Li Hui, Wei Xuefeng, Yang Jiameng, Dong Dong, Hao Dan, Huang Yongzhen, Lan Xianyong, Plath Martin, Lei Chuzhao, Ma Yun, Lin Fengpeng, Bai Yueyu, Chen Hong

机构信息

Shaanxi Key Laboratory of Molecular Biology for Agriculture, College of Animal Science and Technology, Northwest A&F University, Yangling, 712100 Shaanxi, China.

College of Life Sciences, Xinyang Normal University, Institute for Conservation and Utilization of Agro-Bioresources in Dabie Mountains, Xinyang, Henan 464000, PRC.

出版信息

Mol Ther Nucleic Acids. 2018 Jun 1;11:272-283. doi: 10.1016/j.omtn.2018.02.012. Epub 2018 Mar 6.

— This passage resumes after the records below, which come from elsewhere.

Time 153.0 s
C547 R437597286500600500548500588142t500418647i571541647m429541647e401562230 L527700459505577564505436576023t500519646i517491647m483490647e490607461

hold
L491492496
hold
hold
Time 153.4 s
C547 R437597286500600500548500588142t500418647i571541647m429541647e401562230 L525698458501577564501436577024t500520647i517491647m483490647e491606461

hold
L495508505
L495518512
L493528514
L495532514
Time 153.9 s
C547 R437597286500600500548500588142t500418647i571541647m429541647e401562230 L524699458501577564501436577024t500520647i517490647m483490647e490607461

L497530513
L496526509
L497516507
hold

DOI:10.1016/j.omtn.2018.02.012
PMID:29858062
原文链接:https://pmc.ncbi.nlm.nih.gov/articles/PMC5992882/
Abstract

Muscle development is regulated under a series of complicate processes, and non-coding RNAs, such as microRNAs (miRNAs) and circular RNAs (circRNAs), have been reported to play important roles in regulating myoblast proliferation and differentiation. We found that miR-107 expression was high in skeletal muscle of Qinchuan cattle. Overexpression of miR-107 inhibited bovine myoblasts differentiation and protected cells from apoptosis. Wnt3a was identified as a target of miR-107 by luciferase activity, real-time qPCR, and western blotting assays. Knockdown of Wnt3a inhibited bovine myoblasts differentiation and apoptosis, and this effect was similar to miR-107 overexpression. We also found circFGFR4 to promote myoblasts differentiation and to induce cell apoptosis. Via luciferase screening and RNA pull-down assays, circFGFR4 was observed to sponge miR-107. Overexpression of circFGFR4 increased the expression of Wnt3a, whereas this effect was abolished by miR-107. These results demonstrated that circFGFR4 binding miR-107 promotes cell differentiation via targeting Wnt3a in bovine primary myoblasts.

摘要

肌肉发育受一系列复杂过程调控,据报道,非编码RNA,如微小RNA(miRNA)和环状RNA(circRNA),在调节成肌细胞增殖和分化中发挥重要作用。我们发现,秦川牛骨骼肌中miR-107表达较高。miR-107的过表达抑制了牛成肌细胞的分化,并保护细胞免于凋亡。通过荧光素酶活性、实时定量PCR和蛋白质免疫印迹分析,Wnt3a被鉴定为miR-107的一个靶点。敲低Wnt3a抑制了牛成肌细胞的分化和凋亡,这种效应与miR-107过表达相似。我们还发现circFGFR4促进成肌细胞分化并诱导细胞凋亡。通过荧光素酶筛选和RNA下拉分析,观察到circFGFR4可吸附miR-107。circFGFR4的过表达增加了Wnt3a的表达,而miR-107消除了这种效应。这些结果表明,在牛原代成肌细胞中,circFGFR4结合miR-107通过靶向Wnt3a促进细胞分化。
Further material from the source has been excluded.